Compress Light Reach uses intelligent algorithms to identify repeated substrings in your prompts and replace them with shorter placeholders.

The library:
1. Identifies repeated substrings using efficient suffix array algorithms
2. Calculates token savings for each potential replacement
3. Selects optimal replacements that reduce total token count
4. Intelligently routes to the best model based on your quality requirements
5. Formats the result for easy LLM consumption
6. Provides perfect decompression

## Examples

### Example: Using `complete()` (Recommended)

```python
from pcompresslr import PcompresslrAPIClient

client = PcompresslrAPIClient(api_key="your-lightreach-api-key")

result = client.complete(
    messages=[
        {"role": "system", "content": "You are a creative writing assistant."},
        {"role": "user", "content": "Write a story about a cat, a dog, and a bird."},
    ],
    desired_hle=30,
    compression_config={"compress_user": True, "compress_only_last_n_user": 1},
)

print(result["decompressed_response"])
print(f"Model used: {result['routing_info']['selected_model']}")
print(f"Token savings: {result['compression_stats']['token_savings']}")
```

### Example 2: Complete with Output Compression

```python
from pcompresslr import PcompresslrAPIClient

client = PcompresslrAPIClient(api_key="your-lightreach-api-key")

result = client.complete(
    messages=[{"role": "user", "content": "Generate a long report with repeated sections..."}],
    desired_hle=35,
    compress_output=True,
)

print(result["decompressed_response"])
```

## Getting an API Key

To use Compress Light Reach, you need an API key from [compress.lightreach.io](https://compress.lightreach.io).

1. Visit [compress.lightreach.io](https://compress.lightreach.io)
2. Sign up for an account
3. Get your API key from the dashboard
4. Set it as an environment variable: `export PCOMPRESLR_API_KEY=your-key`

## Security & Privacy

**BYOK model:** Provider keys (OpenAI/Anthropic/Google) are managed in the dashboard and **never passed through this SDK**. The SDK only uses your LightReach API key for authentication with the service.

### BYOK Provider Key Encryption (Required for Dashboard Settings → Provider Keys)

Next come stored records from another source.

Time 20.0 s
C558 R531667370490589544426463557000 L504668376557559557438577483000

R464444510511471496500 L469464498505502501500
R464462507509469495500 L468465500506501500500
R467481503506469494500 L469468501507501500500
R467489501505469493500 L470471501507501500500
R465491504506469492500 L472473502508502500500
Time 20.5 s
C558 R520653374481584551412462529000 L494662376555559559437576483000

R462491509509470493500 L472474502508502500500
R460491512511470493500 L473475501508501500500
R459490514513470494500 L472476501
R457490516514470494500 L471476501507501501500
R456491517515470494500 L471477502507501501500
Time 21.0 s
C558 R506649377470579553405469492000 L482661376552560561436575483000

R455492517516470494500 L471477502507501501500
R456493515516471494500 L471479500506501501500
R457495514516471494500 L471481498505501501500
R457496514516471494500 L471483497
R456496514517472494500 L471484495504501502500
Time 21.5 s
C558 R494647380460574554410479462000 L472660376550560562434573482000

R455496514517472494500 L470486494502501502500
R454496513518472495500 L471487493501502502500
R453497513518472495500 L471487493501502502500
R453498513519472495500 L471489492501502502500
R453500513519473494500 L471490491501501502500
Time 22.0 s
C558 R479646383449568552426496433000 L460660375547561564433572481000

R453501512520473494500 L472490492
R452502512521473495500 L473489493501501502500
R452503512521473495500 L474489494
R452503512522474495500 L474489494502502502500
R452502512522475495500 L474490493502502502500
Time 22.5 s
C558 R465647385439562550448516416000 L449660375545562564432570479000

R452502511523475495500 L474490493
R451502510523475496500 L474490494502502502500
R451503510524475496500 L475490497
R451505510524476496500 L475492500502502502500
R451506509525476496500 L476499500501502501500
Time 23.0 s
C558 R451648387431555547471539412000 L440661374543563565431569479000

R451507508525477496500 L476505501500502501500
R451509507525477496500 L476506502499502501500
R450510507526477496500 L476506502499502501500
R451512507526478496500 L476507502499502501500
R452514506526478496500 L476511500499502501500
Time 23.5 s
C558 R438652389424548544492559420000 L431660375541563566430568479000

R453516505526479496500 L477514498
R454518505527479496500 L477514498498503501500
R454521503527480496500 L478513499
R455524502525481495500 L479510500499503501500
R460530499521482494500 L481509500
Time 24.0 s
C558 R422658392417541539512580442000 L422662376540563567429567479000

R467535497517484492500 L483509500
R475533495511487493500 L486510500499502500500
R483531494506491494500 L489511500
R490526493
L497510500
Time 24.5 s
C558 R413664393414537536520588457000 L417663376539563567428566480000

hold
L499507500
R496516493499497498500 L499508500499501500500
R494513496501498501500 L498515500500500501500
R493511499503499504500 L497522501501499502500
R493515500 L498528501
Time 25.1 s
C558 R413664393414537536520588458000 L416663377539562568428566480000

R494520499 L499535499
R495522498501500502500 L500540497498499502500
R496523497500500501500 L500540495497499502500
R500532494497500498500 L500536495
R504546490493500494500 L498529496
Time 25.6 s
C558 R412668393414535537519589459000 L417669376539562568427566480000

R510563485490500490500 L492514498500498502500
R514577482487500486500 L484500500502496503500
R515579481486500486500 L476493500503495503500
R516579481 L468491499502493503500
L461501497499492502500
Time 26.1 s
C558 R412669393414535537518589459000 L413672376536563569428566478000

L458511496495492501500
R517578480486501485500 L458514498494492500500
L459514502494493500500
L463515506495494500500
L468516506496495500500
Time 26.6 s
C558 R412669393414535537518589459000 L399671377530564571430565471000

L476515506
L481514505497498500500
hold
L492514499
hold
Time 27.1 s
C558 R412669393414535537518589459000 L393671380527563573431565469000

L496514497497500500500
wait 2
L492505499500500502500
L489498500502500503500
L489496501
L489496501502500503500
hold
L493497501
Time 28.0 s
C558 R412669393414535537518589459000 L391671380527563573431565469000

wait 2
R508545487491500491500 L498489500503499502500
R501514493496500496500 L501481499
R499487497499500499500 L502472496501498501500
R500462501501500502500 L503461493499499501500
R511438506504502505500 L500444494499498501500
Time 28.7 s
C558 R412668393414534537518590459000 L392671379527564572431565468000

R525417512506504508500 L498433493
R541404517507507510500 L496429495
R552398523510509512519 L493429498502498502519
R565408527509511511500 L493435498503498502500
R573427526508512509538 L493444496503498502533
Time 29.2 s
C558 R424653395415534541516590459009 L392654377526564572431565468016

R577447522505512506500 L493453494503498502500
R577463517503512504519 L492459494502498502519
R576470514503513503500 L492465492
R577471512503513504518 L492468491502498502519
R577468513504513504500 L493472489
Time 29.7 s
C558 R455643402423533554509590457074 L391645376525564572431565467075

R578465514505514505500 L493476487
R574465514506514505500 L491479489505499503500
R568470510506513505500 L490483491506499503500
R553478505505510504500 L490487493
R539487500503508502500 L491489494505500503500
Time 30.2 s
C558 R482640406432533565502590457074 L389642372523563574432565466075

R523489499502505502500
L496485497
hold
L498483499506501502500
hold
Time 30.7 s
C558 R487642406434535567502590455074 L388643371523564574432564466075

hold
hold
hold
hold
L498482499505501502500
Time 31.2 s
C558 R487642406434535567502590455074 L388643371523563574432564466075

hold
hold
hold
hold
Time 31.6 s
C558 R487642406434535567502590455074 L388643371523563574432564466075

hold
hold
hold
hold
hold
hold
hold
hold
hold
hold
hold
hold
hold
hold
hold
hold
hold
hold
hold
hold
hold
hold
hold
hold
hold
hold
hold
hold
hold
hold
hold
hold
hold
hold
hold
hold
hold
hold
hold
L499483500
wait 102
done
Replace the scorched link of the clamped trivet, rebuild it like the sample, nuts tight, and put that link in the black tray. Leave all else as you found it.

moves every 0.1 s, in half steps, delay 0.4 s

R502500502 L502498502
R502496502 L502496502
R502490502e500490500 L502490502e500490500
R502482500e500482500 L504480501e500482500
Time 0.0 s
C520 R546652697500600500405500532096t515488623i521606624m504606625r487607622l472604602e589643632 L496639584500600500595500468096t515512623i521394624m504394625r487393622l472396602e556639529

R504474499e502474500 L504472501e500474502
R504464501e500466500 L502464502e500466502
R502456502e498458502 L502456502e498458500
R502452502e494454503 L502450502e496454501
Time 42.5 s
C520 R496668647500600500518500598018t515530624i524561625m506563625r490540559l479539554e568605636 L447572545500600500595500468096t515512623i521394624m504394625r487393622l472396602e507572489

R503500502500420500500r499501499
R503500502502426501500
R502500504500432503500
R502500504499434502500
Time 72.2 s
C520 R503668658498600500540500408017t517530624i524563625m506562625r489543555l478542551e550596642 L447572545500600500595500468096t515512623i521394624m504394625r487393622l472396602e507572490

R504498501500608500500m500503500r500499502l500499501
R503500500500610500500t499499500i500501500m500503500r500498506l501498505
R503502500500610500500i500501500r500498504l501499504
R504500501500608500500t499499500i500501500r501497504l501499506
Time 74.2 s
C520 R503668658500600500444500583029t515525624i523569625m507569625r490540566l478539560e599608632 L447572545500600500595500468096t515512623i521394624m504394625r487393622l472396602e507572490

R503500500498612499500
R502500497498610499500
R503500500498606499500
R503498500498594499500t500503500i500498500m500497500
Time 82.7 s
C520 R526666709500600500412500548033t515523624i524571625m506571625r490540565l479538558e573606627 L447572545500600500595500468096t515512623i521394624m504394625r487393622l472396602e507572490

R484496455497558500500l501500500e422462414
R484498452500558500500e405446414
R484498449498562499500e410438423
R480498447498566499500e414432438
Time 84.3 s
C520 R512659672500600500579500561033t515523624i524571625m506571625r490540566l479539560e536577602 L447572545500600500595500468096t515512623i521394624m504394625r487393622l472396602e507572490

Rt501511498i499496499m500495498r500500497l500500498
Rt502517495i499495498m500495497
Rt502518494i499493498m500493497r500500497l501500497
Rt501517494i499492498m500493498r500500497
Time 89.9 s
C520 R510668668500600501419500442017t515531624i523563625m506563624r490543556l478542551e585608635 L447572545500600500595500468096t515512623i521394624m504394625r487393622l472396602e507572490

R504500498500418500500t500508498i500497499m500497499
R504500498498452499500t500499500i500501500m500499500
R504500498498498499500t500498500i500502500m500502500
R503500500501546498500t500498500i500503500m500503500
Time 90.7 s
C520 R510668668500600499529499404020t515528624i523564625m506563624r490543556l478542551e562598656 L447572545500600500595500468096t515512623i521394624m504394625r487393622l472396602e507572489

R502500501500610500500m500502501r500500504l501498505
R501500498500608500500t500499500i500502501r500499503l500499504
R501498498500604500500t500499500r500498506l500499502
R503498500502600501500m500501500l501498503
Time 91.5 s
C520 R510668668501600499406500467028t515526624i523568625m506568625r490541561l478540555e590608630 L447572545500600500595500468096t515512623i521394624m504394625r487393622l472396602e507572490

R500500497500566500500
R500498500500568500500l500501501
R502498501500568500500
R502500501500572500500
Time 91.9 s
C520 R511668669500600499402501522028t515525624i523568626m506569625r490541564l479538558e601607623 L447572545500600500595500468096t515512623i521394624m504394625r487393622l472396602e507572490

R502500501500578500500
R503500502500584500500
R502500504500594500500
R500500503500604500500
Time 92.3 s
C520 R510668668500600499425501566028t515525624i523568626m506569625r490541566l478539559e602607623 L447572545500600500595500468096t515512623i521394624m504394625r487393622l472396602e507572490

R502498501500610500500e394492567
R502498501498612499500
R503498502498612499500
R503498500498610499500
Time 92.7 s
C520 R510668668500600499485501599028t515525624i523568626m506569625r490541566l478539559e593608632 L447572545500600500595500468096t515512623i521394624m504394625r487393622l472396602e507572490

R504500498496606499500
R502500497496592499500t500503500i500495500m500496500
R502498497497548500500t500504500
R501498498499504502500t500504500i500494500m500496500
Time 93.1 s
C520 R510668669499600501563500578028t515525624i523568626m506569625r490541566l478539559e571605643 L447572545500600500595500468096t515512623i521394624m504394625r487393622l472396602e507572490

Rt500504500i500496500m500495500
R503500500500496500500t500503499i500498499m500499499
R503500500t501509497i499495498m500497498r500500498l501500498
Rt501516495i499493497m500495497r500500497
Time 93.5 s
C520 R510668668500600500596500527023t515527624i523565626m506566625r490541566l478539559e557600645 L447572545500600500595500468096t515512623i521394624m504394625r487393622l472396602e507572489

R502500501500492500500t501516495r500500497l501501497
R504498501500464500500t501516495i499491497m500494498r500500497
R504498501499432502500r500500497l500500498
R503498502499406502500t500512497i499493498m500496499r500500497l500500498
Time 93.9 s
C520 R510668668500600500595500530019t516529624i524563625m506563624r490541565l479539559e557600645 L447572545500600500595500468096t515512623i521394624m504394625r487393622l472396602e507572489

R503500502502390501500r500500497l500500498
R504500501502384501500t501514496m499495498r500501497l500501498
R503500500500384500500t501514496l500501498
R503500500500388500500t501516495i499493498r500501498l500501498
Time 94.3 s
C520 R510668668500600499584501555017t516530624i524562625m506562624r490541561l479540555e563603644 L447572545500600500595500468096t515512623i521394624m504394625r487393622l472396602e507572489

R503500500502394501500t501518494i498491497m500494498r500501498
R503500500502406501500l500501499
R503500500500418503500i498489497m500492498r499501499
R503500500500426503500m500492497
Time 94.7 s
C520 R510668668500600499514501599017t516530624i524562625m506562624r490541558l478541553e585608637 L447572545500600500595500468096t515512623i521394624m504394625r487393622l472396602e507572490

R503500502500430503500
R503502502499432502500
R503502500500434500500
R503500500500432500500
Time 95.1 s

Provider keys are encrypted at rest using **Fernet** (symmetric authenticated encryption). The backend requires a Fernet key via:

- `API_KEY_ENCRYPTION_KEY`

Generate a key:

```bash
python -c "from cryptography.fernet import Fernet; print(Fernet.generate_key().decode())"
```

Set it in your runtime environment (examples):

- **Docker Compose**: set `API_KEY_ENCRYPTION_KEY` in your shell or `.env` before running `docker compose up`
- **GitHub Actions**: store the value as a GitHub Secret, then map it to the environment variable `API_KEY_ENCRYPTION_KEY` in your deploy workflow

## Requirements

- Python 3.8+
- tiktoken >= 0.5.0
- requests >= 2.31.0
- urllib3 >= 2.0.0

## License

MIT License - see [LICENSE](LICENSE) file for details.

## Support

- Documentation: [compress.lightreach.io/docs](https://compress.lightreach.io/docs)
- Issues: [GitHub Issues](https://github.com/lightreach/compress-lightreach/issues)
- Email: jonathankt@lightreach.io

## Contributing

Contributions are welcome! Please feel free to submit a Pull Request.